Всякий раз она заставала Эдриана или за книгой, или перед черно-белой доской. И вот однажды — это было в предпоследний год учебы в Харроу — доска оказалась другой. Не восемь на восемь клеток, а девять на девять. И вместо фигур какие-то фишки с иероглифами.

— Здравствуй, Мэри, — приветствовал ее сын без малейшего удивления, с приветливой улыбкой — как обычно. Воспитание у него было отменное, как впрочем у всех пансионеров почтенной школы Бедфорд и еще более почтенной школы Харроу. — Мне наскучили европейские шахматы. Там всё слишком предсказуемо. Это японские шахматы сёги. Они интересны тем, что съеденная фигура противника становится твоим резервом, и ты можешь выставить ее в любой клетке. Просчитать варианты практически невозможно.

Новое увлечение у Эдриана возникло, потому что он подружился с сыном японского посланника, они были соседи по дортуару.

Когда юноша закончил Харроу, Мэри провела с ним взрослый разговор. Она считала, что детство у него и так слишком затянулось. Нельзя формироваться в галантерейных условиях и обстановке искусственной защищенности. Конечно, не следует специально создавать угроз, но по крайней мере человек должен научиться сам принимать решения и потом нести ответственность за свой выбор.

— Тебе восемнадцать лет, — сказала она. — Я знаю, ты вырос в оранжерее, но пора выходить из теплицы в настоящий мир, под открытое небо. Отныне ты взрослый. Решай сам, как тебе жить и что делать. Вот чек на пять тысяч фунтов. Это всё, что ты от меня получишь. Никакой финансовой помощи, никакого наследства не жди. Распорядись этим капиталом по своему усмотрению. Денег довольно, чтобы получить университетское образование и профессию.

— Я поеду, посмотрю мир, — сразу ответил Эдриан. — Заодно пойму, чем хочу заниматься.

— Деньги твои. Жизнь тоже твоя. Хочешь путешествовать — путешествуй. Только одна просьба. Раз в месяц присылай письмо или хотя бы открытку. Чтобы я знала, где ты и что делаешь.

«Если случится беда, телеграфируй», — очень хотелось ей прибавить, но Мэри удержалась. Если случится беда, сын должен справиться с нею сам. Иначе полноценным человеком не станет.
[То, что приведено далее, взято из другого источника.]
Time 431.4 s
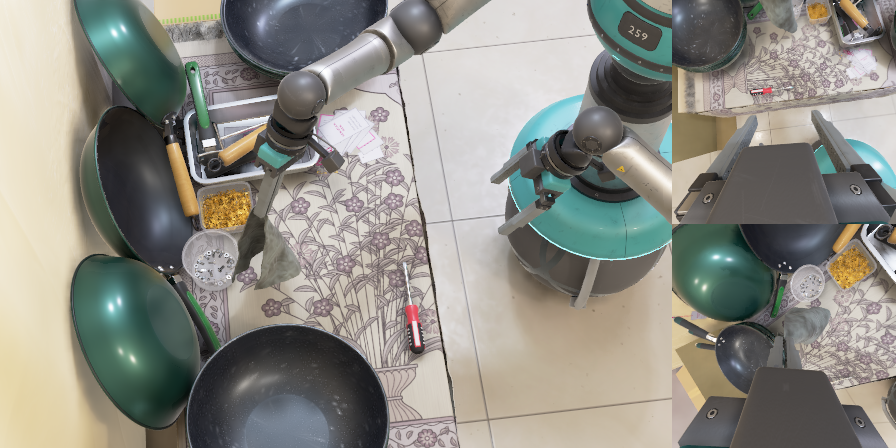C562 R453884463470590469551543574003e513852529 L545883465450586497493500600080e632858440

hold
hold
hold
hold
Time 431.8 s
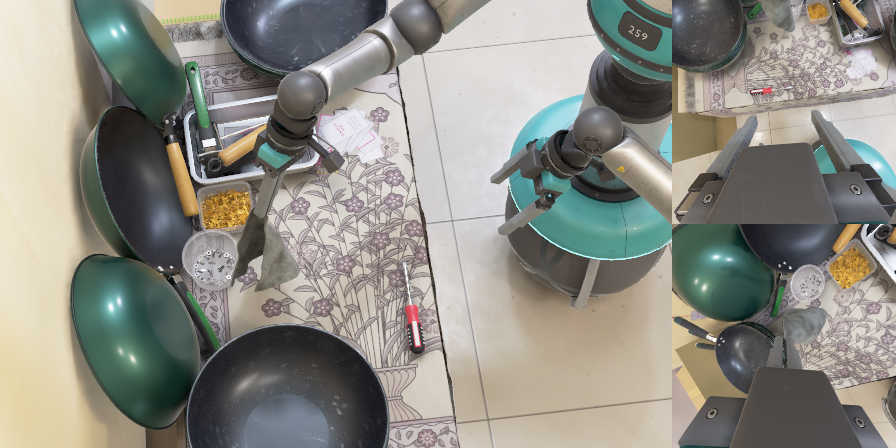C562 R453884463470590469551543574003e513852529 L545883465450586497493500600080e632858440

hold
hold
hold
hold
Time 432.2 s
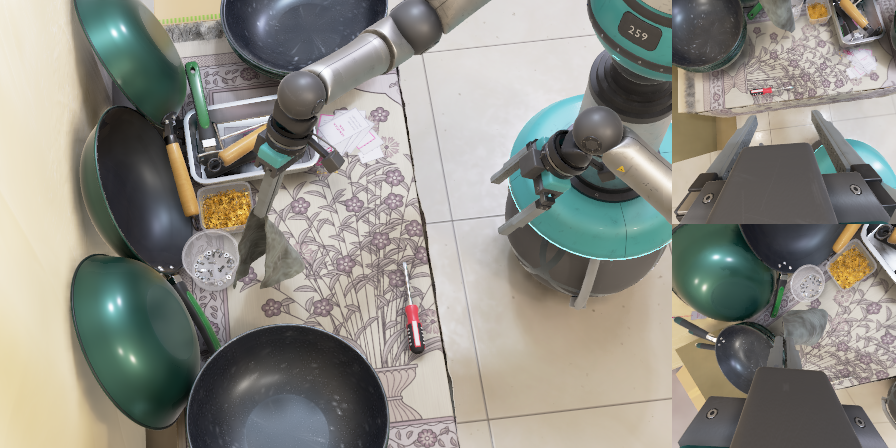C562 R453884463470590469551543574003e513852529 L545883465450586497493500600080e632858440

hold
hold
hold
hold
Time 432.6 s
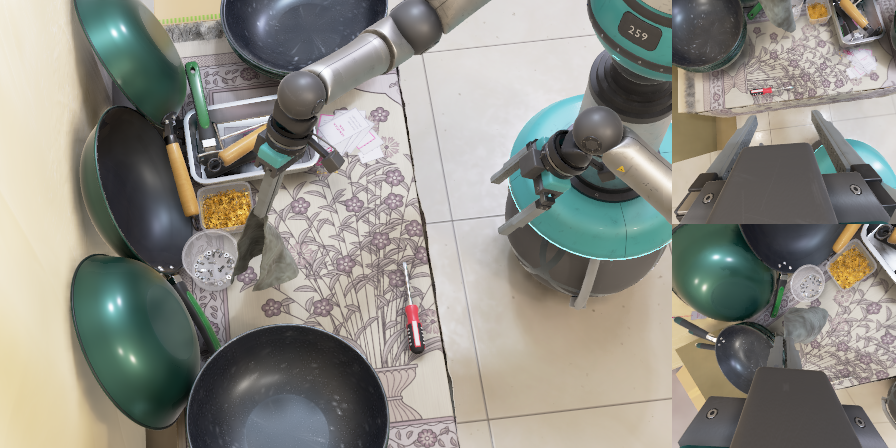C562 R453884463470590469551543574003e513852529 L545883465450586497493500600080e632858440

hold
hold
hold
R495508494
Ее саму в юности никакой ангел-хранитель не оберегал.

Эдриан выглядел очень довольным. Не такой уж он особенный, подумала Мэри. Всякий мальчишка обрадовался бы, что можно не учиться, а куролесить по белу свету с кучей денег в кармане. Мысль, что Эдриан не особенный, была приятной.

— Поеду с Такэдой в Японию, а там видно будет, — сразу же решил сын. — У Такэды папаша не то что ты. Заставляет его идти в военное училище. Прокачусь на Дальний Восток. Страна, где изобрели такие шахматы, не может не быть интересной.

Так он в Японии и остался. Раз в месяц приходили открытки из разных мест далекой страны: из Токио, из Киото, из Осаки, из Нагасаки, из каких-то городов, про которые Мэри никогда не слышала. Текст всегда был очень короткий, на английском. (Потом Эдриан объяснил, что всё русское у японцев под подозрением и открытки на этом языке могли бы не дойти). В первый год: «Everything good. Learning the language». Со второго года началось нечто новое: «Everything good. Studying art».

Какое искусство, спросила Мэри в ответной открытке. Fine art, коротко написал сын. Собирается стать художником, решила она. Или искусствоведом. Что ж, это неплохо. Творческий человек может быть сколь угодно странным, никого это не удивит.

Открытки приходили четыре года. Наконец прошлой весной, вместо очередного лаконичного послания, в Нью-Йорке появился сам Эдриан. Он повзрослел, но не возмужал — о нет, ничего мужественного не появилось, если, конечно, не считать глянцевожурнальной смазливости, на которую падки женщины невзыскательного вкуса. Таково было первое впечатление Мэри, а оно всегда оказывалось точным.

— У тебя закончились деньги, — сказала она вместо приветствия, — поэтому ты ко мне и приехал.

— У меня закончились деньги, но приехал я не к тебе, — улыбнулся Эдриан.

Улыбка была обаятельна и даже обворожительна, что матери очень не понравилось. Она относилась к людям, эксплуатирующим свой шарм, с недоверием. Большинство из них непригодны ни для какого серьезного дела.